DoorDash launched Unlocking Main Street to change that. Unlocking Main Street is a national campaign to cut the red tape holding small businesses back – and states like Pennsylvania are central to it.

The agenda is practical: permit deadlines that agencies are actually required to meet, fee waivers for businesses in their critical first year, and digital portals where entrepreneurs can track their applications in real time instead of chasing down answers across multiple offices.

We're talking to business owners across the state, bringing their stories to policymakers, and backing reforms we know work because cities are already proving it.

Philadelphia is a good example. The City Council recently moved to cut the permitting timeline for outdoor dining, a process that used to take up to 18 months, by letting more restaurants skip the separate Council vote. The city is also piloting an AI tool that helps owners figure out what permits they need before they even start, cutting down on the back-and-forth that eats up time and money. Neither of these changes required a massive new program or a big budget; they just required someone in power deciding it was worth doing.

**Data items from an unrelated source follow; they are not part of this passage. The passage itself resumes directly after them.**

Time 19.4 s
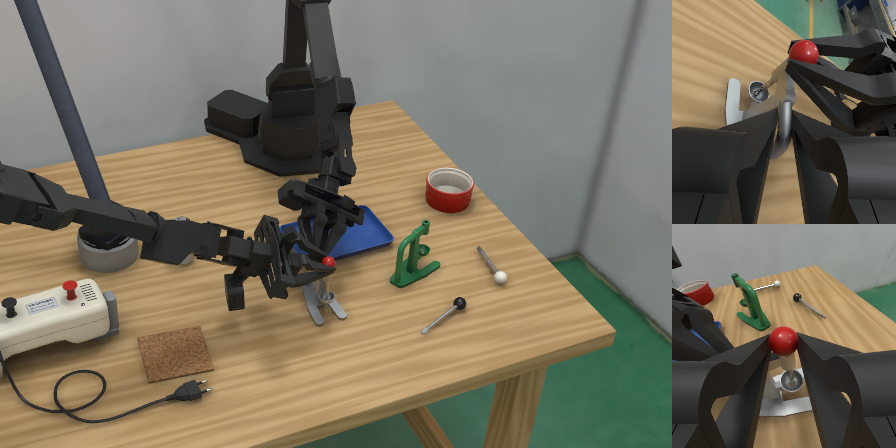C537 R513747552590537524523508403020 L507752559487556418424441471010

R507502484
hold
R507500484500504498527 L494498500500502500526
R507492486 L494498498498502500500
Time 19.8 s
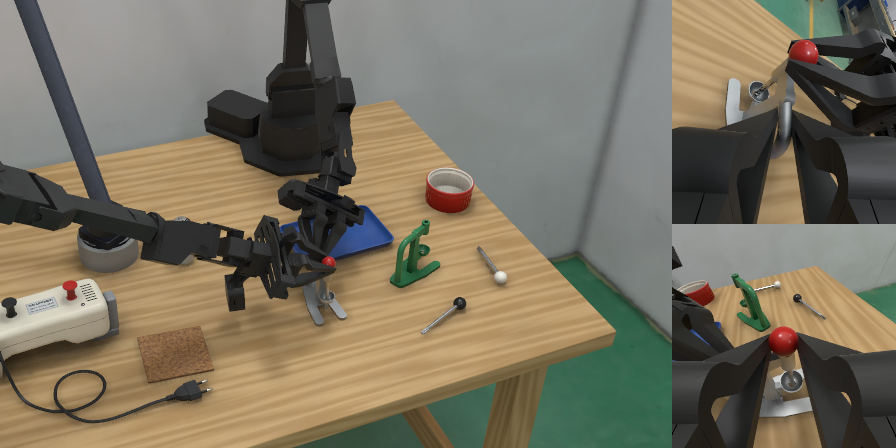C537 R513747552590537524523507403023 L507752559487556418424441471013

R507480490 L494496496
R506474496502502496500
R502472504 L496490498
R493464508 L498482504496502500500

That's the opportunity in front of Pennsylvania's leaders right now. The small business owners opening restaurants and shops in your communities are navigating this every day, and they remember when their elected officials help clear the path – or when they stand by as things get tough. They're not asking for special treatment. They're asking for a government that doesn't slow them down.

DoorDash brings the data, the merchant network, and a national playbook to back that work up. Through our DashRoots grassroots network, we're organizing small business owners across the country to share their stories and push for change. We're looking for partners in Harrisburg and in city halls across Pennsylvania who want to get ahead of it.

When it gets easier to open a business, hire a first employee, or expand to a second location, everyone wins: the entrepreneur, the neighborhood, and the leaders who helped make it happen. Pennsylvania's small businesses aren't a line item. They're the fabric of our communities. Pennsylvania has everything it needs for a real Main Street comeback. Let's unlock it.